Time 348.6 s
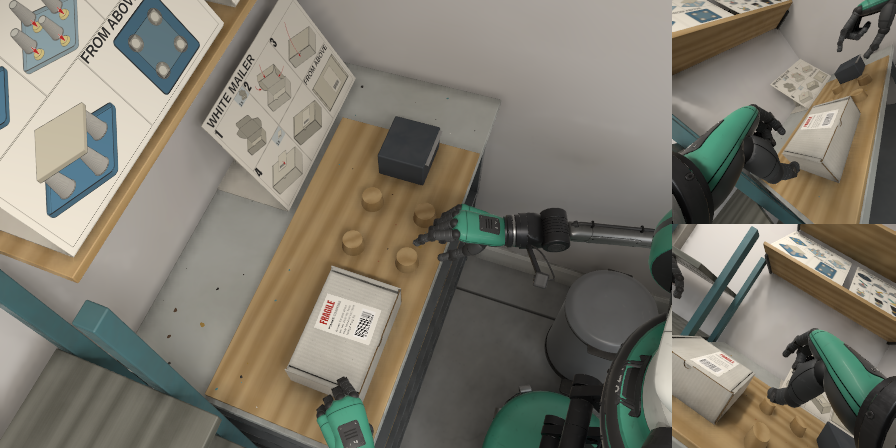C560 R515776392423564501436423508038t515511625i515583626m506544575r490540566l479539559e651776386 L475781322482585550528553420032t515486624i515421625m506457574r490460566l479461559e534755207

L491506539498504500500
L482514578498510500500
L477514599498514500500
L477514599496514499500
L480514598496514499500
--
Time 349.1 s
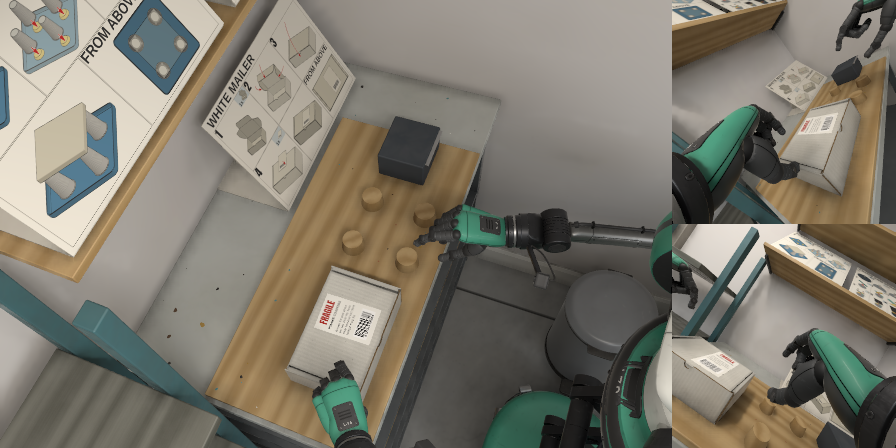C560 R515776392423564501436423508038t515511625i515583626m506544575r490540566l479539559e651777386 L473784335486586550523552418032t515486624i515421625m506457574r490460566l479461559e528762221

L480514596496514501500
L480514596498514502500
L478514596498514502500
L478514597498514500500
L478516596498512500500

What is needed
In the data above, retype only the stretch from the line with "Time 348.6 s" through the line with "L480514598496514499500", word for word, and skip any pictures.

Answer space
Time 348.6 s
C560 R515776392423564501436423508038t515511625i515583626m506544575r490540566l479539559e651776386 L475781322482585550528553420032t515486624i515421625m506457574r490460566l479461559e534755207

L491506539498504500500
L482514578498510500500
L477514599498514500500
L477514599496514499500
L480514598496514499500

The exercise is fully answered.